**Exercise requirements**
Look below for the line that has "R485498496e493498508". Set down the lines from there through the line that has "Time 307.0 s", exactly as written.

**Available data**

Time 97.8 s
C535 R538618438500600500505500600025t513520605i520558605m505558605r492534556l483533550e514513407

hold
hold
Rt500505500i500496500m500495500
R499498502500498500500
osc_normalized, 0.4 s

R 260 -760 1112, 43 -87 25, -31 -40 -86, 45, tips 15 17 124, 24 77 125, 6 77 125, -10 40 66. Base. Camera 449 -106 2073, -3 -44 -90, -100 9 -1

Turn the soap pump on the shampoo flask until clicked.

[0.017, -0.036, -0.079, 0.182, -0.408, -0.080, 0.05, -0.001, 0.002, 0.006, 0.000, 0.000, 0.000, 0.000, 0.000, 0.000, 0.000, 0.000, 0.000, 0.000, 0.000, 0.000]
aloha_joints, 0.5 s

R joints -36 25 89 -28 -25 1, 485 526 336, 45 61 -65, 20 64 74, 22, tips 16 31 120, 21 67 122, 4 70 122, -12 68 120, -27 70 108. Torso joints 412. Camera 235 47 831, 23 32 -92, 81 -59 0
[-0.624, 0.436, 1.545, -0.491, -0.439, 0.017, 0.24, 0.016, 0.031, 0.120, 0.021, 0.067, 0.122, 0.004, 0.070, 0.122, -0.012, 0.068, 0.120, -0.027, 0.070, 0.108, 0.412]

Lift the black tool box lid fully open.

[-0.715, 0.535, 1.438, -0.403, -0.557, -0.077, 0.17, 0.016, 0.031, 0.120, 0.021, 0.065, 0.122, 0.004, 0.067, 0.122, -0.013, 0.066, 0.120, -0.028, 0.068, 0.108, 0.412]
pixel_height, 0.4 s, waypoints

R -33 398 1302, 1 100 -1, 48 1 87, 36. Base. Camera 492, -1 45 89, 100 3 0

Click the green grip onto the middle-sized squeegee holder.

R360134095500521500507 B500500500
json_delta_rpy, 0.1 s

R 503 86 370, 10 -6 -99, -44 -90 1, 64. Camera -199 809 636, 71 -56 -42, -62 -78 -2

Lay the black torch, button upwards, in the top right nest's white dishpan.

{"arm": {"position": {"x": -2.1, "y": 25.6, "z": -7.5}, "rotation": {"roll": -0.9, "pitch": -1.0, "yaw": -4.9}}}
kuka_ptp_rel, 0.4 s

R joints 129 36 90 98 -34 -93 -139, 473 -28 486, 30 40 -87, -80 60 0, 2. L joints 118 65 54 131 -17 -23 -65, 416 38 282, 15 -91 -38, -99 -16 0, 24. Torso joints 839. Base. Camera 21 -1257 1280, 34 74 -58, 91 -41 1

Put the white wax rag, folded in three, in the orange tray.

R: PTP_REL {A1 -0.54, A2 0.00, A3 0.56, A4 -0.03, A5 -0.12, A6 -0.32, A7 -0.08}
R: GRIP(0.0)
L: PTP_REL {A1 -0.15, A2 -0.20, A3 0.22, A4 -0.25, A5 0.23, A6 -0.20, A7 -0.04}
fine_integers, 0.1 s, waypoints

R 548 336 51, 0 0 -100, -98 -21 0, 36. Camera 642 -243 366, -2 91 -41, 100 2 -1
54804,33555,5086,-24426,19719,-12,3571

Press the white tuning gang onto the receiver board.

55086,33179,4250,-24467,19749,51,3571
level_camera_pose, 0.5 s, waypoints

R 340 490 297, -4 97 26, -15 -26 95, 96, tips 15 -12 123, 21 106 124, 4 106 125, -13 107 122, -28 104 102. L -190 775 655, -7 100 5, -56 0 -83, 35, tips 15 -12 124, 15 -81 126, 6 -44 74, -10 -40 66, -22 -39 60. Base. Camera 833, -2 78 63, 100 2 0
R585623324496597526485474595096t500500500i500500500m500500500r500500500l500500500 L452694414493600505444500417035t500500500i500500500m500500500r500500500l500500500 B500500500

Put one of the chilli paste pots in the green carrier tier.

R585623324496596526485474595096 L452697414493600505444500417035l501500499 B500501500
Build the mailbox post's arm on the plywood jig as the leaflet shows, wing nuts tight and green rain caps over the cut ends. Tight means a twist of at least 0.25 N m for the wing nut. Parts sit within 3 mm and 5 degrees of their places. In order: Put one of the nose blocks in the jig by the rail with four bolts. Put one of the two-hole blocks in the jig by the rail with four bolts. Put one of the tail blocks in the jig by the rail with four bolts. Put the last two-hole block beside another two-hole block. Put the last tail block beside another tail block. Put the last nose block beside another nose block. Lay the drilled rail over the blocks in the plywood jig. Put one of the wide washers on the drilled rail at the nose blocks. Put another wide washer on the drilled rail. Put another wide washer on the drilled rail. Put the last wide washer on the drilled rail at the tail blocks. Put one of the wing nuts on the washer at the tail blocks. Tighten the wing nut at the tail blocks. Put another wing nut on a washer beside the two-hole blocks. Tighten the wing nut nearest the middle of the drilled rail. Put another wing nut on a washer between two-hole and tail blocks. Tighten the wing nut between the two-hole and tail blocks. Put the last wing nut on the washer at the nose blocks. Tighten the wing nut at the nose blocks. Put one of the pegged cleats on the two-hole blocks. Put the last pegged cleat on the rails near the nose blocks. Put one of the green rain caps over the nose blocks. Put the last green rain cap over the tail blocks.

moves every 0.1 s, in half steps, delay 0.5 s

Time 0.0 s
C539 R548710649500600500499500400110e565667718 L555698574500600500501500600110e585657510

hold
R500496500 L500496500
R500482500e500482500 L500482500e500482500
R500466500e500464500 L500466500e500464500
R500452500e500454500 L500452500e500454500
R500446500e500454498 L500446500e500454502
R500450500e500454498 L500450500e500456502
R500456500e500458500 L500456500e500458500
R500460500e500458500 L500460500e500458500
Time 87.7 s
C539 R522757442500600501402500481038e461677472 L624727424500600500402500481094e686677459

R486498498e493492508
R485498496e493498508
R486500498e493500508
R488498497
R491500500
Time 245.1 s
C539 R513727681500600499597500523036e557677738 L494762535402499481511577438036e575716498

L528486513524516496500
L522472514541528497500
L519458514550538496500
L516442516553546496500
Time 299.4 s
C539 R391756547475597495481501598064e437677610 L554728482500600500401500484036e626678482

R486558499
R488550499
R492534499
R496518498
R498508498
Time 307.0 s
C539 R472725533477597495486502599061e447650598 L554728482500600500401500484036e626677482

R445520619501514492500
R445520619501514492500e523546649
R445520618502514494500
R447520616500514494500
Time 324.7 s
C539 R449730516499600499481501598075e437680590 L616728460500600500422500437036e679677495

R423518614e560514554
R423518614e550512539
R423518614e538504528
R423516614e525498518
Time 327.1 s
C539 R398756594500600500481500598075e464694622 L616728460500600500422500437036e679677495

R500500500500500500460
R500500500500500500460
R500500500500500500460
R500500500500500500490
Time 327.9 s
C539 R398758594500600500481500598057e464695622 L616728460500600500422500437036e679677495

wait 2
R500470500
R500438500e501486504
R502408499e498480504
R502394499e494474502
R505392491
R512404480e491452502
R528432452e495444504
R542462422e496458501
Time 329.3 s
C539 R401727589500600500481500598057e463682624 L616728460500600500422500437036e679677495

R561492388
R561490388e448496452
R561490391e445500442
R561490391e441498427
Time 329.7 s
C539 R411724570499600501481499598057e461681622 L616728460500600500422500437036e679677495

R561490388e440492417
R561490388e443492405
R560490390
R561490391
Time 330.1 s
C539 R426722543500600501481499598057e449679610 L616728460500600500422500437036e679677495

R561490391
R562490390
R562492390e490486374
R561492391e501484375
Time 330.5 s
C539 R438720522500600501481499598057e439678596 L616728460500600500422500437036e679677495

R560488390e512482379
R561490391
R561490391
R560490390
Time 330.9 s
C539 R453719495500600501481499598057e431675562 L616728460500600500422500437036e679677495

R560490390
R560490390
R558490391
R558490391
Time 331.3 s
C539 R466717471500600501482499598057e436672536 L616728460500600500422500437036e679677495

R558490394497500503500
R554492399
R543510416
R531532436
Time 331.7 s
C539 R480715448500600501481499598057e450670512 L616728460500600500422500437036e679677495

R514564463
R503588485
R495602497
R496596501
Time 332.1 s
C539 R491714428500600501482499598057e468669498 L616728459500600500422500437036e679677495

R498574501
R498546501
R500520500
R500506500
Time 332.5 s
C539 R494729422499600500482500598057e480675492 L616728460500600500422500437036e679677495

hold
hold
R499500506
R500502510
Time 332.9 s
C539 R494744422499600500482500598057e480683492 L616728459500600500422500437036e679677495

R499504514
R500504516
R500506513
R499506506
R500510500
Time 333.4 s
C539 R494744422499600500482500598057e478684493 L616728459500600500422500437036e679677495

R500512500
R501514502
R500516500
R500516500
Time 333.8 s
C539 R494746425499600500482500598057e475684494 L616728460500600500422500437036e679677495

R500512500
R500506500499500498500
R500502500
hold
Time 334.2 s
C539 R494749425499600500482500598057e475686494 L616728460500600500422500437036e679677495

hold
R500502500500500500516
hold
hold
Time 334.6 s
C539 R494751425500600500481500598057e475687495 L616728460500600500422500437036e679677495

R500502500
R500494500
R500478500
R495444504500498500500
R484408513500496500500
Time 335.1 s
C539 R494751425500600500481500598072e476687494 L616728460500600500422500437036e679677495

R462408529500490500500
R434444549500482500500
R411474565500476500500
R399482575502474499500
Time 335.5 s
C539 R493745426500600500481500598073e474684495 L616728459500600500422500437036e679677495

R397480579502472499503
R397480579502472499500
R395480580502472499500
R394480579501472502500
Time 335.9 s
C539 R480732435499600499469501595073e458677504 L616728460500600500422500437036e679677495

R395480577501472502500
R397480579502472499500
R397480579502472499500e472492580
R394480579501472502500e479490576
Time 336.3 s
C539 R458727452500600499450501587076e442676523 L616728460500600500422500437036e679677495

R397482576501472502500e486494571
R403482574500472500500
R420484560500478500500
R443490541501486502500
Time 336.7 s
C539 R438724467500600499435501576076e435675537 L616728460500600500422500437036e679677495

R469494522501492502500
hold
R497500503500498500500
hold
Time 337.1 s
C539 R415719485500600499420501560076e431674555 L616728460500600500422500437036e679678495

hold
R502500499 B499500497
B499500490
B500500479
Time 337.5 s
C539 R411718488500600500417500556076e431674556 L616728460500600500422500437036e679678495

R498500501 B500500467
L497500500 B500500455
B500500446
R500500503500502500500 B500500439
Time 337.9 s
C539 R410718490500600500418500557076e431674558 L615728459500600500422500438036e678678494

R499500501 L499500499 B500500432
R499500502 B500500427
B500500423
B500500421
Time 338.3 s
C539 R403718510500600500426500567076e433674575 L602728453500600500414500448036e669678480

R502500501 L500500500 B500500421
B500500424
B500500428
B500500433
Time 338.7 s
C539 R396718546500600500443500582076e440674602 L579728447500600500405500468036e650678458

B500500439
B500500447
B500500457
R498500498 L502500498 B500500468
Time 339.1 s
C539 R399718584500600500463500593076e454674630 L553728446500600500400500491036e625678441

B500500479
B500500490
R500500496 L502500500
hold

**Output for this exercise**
R485498496e493498508
R486500498e493500508
R488498497
R491500500
Time 245.1 s
C539 R513727681500600499597500523036e557677738 L494762535402499481511577438036e575716498

L528486513524516496500
L522472514541528497500
L519458514550538496500
L516442516553546496500
Time 299.4 s
C539 R391756547475597495481501598064e437677610 L554728482500600500401500484036e626678482

R486558499
R488550499
R492534499
R496518498
R498508498
Time 307.0 s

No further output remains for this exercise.